DeepMind's watermarking technology is particularly exciting as the Google Gemini trial showed that, on the whole, users rated text altered by SynthID as being of equal quality to text that had not been watermarked by the technology. What's more, DeepMind has made SynthID open, allowing others to adopt the underlying technology and develop their own watermarking function.
How does Google's new AI watermark work?
SynthID is relatively easy to understand is you know how Large Language Models work. LLMs such as ChatGPT and Google's own Gemini create text based on a system that uses "tokens." These tokens can represent a single character, word, or a phrase, and they're chosen one at a time to create a string of text. The models use preceding words and each tokens' probability scores to predict the next most likely token to use. This is perhaps most easily understood by considering the fact that when Large Language Models appear to be able to do math, what they are really doing is scouring their training data to find the most likely answer to, say, "2+2." When "4" emerges with the highest probability score, that "token" is chosen as the answer.

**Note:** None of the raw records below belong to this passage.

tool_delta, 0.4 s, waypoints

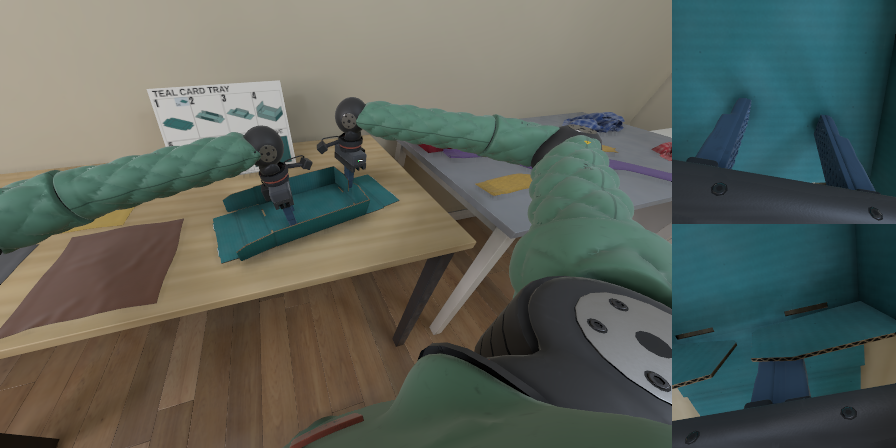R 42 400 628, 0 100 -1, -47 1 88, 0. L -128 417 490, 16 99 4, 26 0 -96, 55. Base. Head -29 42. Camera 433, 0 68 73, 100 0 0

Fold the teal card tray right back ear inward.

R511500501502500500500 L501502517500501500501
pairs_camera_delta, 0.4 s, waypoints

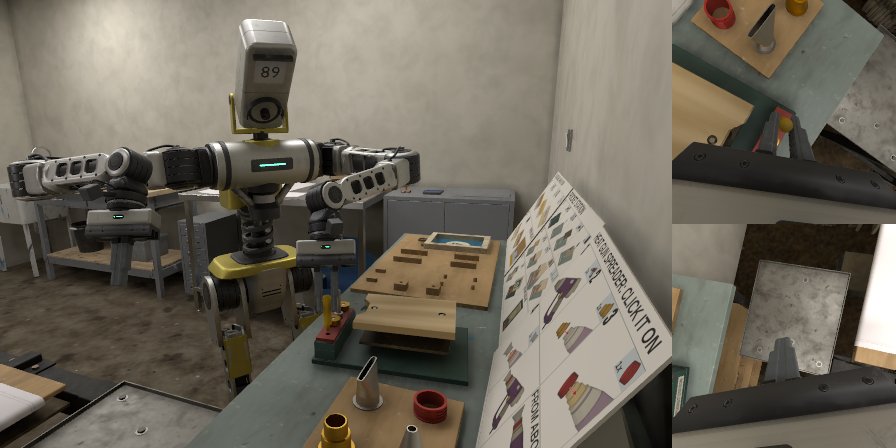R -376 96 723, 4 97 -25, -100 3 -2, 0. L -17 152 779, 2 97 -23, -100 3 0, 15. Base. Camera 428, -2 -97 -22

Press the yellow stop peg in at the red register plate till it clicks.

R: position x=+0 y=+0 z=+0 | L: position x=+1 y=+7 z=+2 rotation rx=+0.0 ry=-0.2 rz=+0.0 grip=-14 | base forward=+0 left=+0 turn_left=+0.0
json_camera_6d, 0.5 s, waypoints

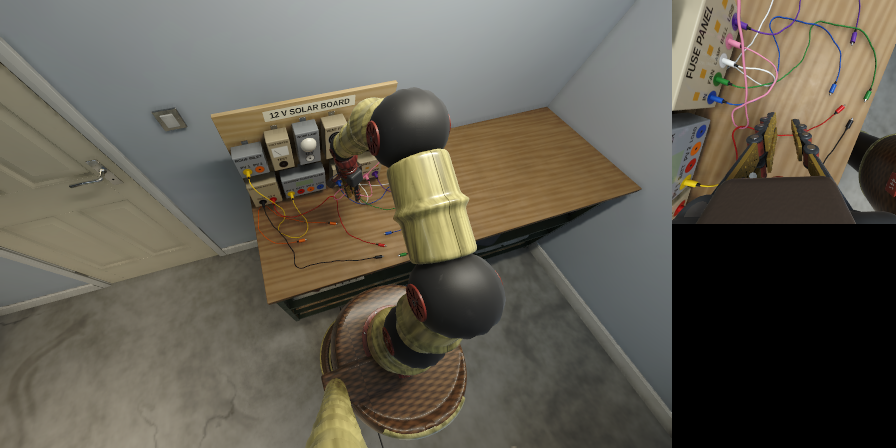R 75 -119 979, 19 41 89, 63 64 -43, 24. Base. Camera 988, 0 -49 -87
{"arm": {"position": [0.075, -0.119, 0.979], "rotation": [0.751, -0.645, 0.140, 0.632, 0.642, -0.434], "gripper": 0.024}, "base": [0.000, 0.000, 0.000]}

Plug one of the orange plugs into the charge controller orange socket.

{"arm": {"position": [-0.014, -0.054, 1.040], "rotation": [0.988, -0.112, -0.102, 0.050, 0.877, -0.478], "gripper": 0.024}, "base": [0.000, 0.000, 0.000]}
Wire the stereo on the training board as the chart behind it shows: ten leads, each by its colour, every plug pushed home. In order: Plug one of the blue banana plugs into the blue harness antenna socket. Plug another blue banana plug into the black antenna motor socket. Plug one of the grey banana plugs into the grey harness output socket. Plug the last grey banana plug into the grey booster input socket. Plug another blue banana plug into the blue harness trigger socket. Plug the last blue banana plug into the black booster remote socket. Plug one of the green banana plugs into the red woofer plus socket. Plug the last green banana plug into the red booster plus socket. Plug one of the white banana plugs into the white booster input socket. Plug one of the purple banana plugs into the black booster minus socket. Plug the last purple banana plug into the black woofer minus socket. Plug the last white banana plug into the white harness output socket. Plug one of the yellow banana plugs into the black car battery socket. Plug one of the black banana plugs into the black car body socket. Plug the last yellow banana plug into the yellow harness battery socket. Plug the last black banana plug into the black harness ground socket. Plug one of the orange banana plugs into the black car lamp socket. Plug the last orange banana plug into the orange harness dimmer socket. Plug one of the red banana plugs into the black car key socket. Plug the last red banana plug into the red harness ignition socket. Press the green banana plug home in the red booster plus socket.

DeepMind explains this process further on its website, highlighting how LLMs might take a sentence fragment like "My favorite tropical fruits are," and consider tokens such as the words "mango," "lychee," "papaya," or "durian." Each one of these will be given a probability score. This is where SynthID comes in. The watermarking technology actually uses a cryptographic key to assign scores to each token, then compares them in a tournament-style process, ultimately choosing a token that scores highly with the watermark's own functions. This tournament process whittles down the options until the highest-value token wins and is chosen for use in the text. The process is then repeated throughout the text generation, resulting in a finished passage that contains multiple instances of SynthID stepping in to select specific tokens that use the technology's own adjusted probability scores, essentially embedding a statistical signature into the text that can be used to certify its origin.

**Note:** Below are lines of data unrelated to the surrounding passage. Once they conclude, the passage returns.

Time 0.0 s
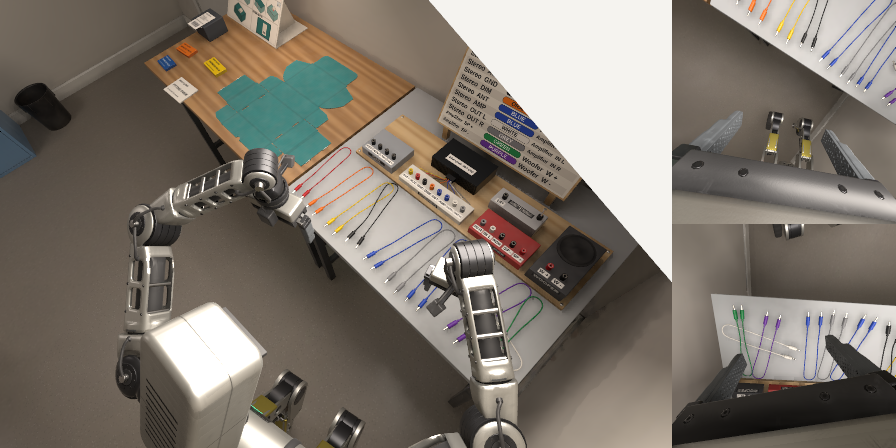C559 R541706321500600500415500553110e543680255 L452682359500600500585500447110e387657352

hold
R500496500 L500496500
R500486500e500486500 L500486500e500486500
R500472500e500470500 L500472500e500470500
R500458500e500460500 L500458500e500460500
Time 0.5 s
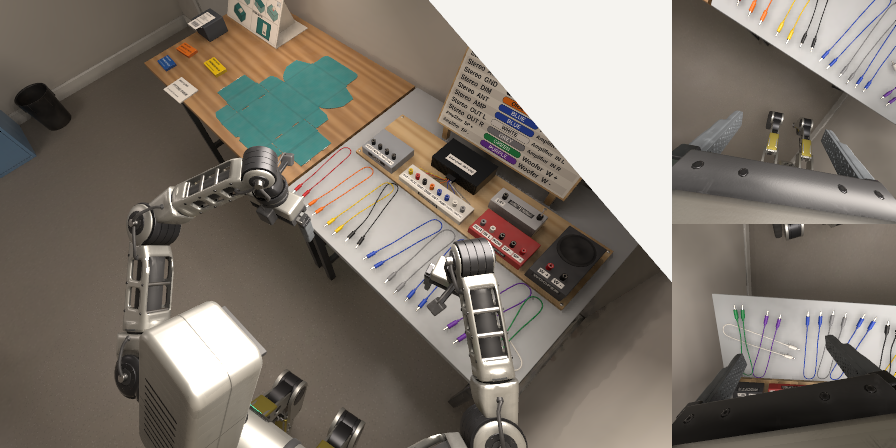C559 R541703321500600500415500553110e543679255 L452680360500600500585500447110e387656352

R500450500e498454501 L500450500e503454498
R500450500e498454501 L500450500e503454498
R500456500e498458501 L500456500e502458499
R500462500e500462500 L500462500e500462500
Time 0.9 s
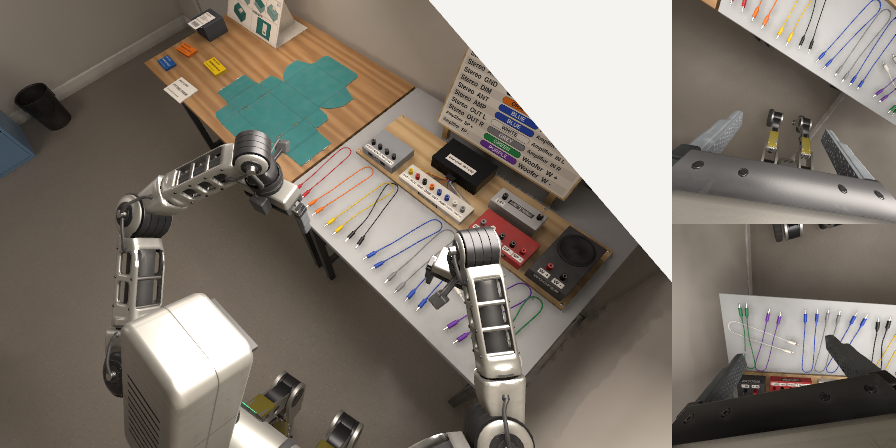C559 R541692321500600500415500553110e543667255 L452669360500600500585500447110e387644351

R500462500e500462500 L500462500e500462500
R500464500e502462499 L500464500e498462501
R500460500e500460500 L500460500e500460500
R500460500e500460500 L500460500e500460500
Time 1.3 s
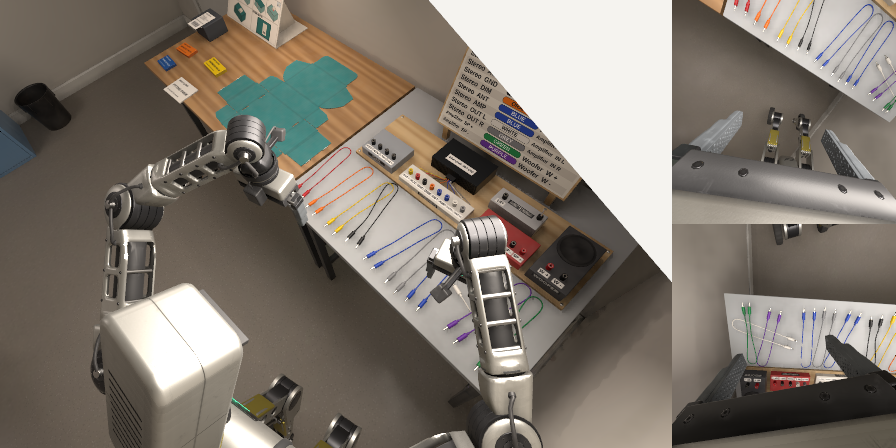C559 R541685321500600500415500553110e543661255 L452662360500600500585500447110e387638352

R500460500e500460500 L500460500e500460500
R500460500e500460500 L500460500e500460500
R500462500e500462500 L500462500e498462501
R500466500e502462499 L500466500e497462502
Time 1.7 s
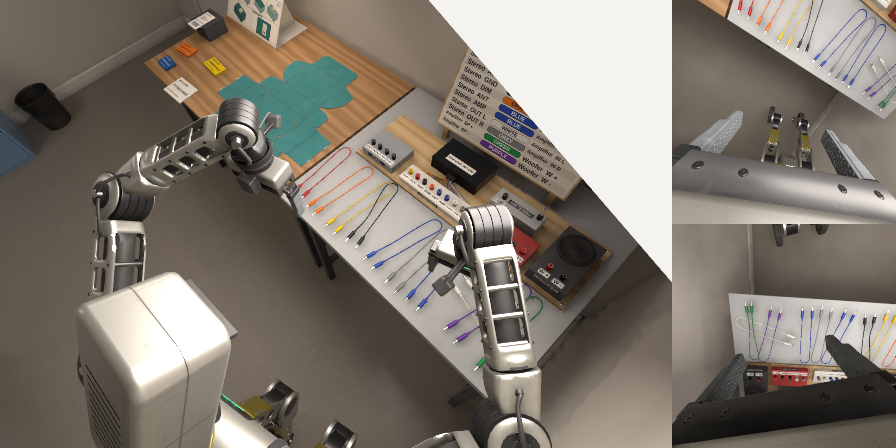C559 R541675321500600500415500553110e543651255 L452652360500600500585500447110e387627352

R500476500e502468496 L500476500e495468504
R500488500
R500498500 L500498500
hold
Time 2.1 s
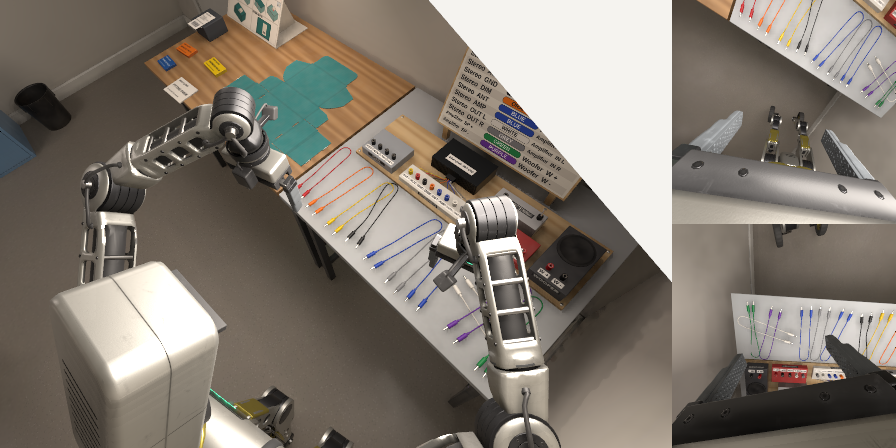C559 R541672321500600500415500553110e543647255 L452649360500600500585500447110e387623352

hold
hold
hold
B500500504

What does SynthID mean for AI-generated content?
The SynthID watermark is a promising development, not only because it is slightly easier to detect than the alternatives, but because its application doesn't degrade the quality of outputted text and has no impact on the speed of the AI text generation. The technology can be applied to as few as three sentences, though longer passages will increase its robustness and accuracy. Still, however robust the watermark becomes, there are ways for users to remove it from text. Rewriting or paraphrasing the generated text, either manually or by feeding it into another LLM, would, for example, remove all traces of SynthID's statistical signature.

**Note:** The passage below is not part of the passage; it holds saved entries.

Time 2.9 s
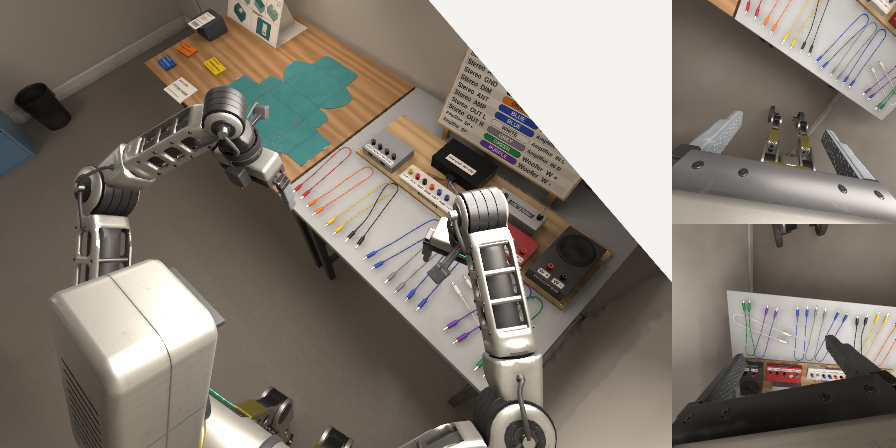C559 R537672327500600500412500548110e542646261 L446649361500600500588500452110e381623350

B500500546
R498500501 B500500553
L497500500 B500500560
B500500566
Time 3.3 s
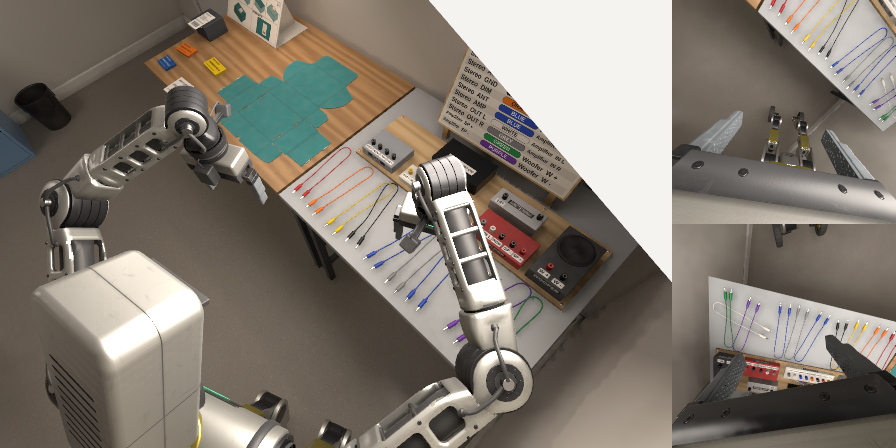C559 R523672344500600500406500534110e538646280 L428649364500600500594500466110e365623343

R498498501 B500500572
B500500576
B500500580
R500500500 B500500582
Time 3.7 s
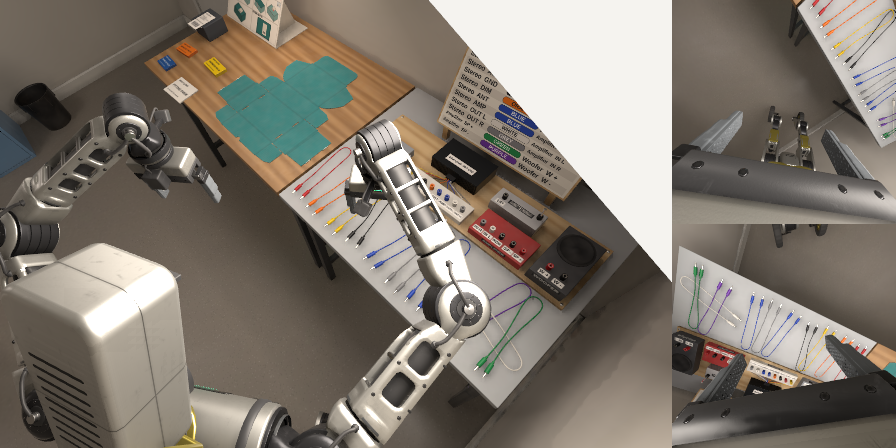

Still, with a large Gemini trial backing up its undetectability, SynthID is a big step forward in ensuring AI text can be identified as such — though it would require producers of the text to actually deploy the technology in the first place. That could soon be a requirement, however, as mandatory watermarking of AI text is fast becoming a reality. The Chinese government have already made it a legal requirement, and in September 2024, California passing sweeping legislation to regulate AI usage, including a requirement for large AI developers to watermark AI-generated images. It is likely only a matter of time before similar legislation is enacted elsewhere in the United States.
Meanwhile, Google DeepMind has developed SynthID for use in multiple areas, including images, audio, and video. As we all debate whether AI is good or bad, and begin to realize that AGI is much less of a concern than the very real issues posed by today's narrow AI products, such developments at least show that important work is being done to regulate the technology and increase transparency.